Configuring out of memory recovery
You can optionally specify the step size in memory increase to prevent out of memory (OOM) crashes to your pods. You can also specify an upper bound to memory increase, to prevent infinite scaling.
The Cloudera Flow Management - Kubernetes Operator can detect an Out of Memory event in a NiFi cluster and scale up the memory footprint when configured for Out of Memory Recovery. This feature is not preventative but responsive, the NiFi cluster must first run out of memory and fail a Readiness check before the recovery attempt will be made, potentially impacting Flow performance. OOM Recovery is intended to be a safe guard and is not a replacement for good cluster sizing. If OOM Recovery has triggered, it is recommended that you reevaluate your NiFi resource sizing.

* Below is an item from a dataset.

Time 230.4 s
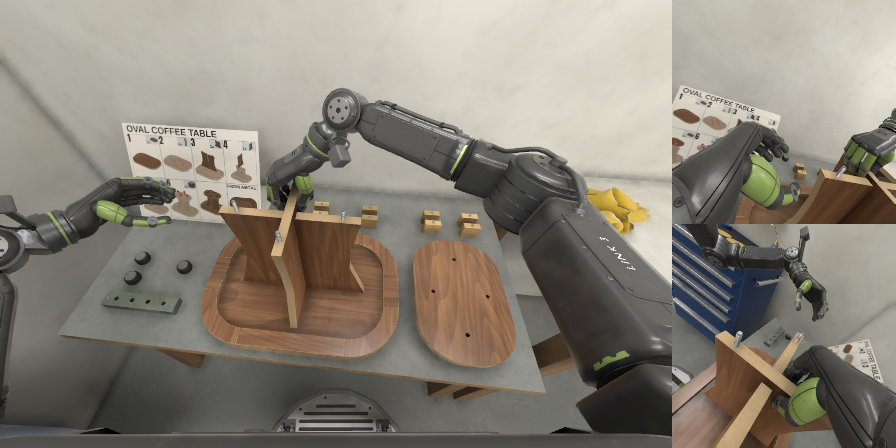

OOM Recovery has two fields to configure: stepSize
and
upperBound
. stepSize
defines the amount of memory that
should be added for each OOM event. upperBound defines the maximum amount of memory to
which the OOM Recovery process is allowed to grow.
spec:
outOfMemoryRecovery:
stepSize: [***DEFINES THE MEMORY INCREASE EVERY TIME PODS ARE OOMKILLED***]
upperBound: [***SPECIFIES THE UPPER LIMIT OF MEMORY INCREASE FOR MEMORY PROTECTION***]
For example:
spec:
outOfMemoryRecovery:
stepSize: 1Gi
upperBound: 8Gi
resources:
nifi:
requests:
cpu: "1"
memory: 4Gi
The above spec
starts with NiFi containers at 4Gi and will grow
by 1Gi for every OOM that occurs until the NiFi container memory reaches 8Gi. When only
memory requests are provided, the NiFi container memory request will grow. If memory limits
are provided, only the memory limit will grow.
Note: This can break Quality of Service for the Pod, in the future the requests and limits will grow proportionately.
Once the OOM Recovery has taken effect, it will never automatically scale down. Removal of the OOM Recovery growth will occur when a NiFi resource spec change is detected or when OOM Recovery is removed from the NiFi spec.
NiFi Resource Conditions
The following status field and condition have been added to track the OOM Recovery process:
status:
conditions:
- lastTransitionTime: "2025-04-15T16:16:15Z"
message: NiFi has vertically scaled for OOM recovery
observedGeneration: 2
reason: OOMRecoveryScaleUp
status: "False"
type: VerticallyScaleUp
outOfMemoryRecoveryGrowth: 500Mi
The field outOfmemoryRecoveryGrowth
tracks how much the NiFi memory has
already grown. The VerticallyScaleUp
condition provides the last time
the cluster scaled up as well as if the scaling action is complete or not. While the
status of VerticallyScaleUp
is “True
”, the scaling is
in progress. Once the scaling action is complete, the status is set to
“False
”.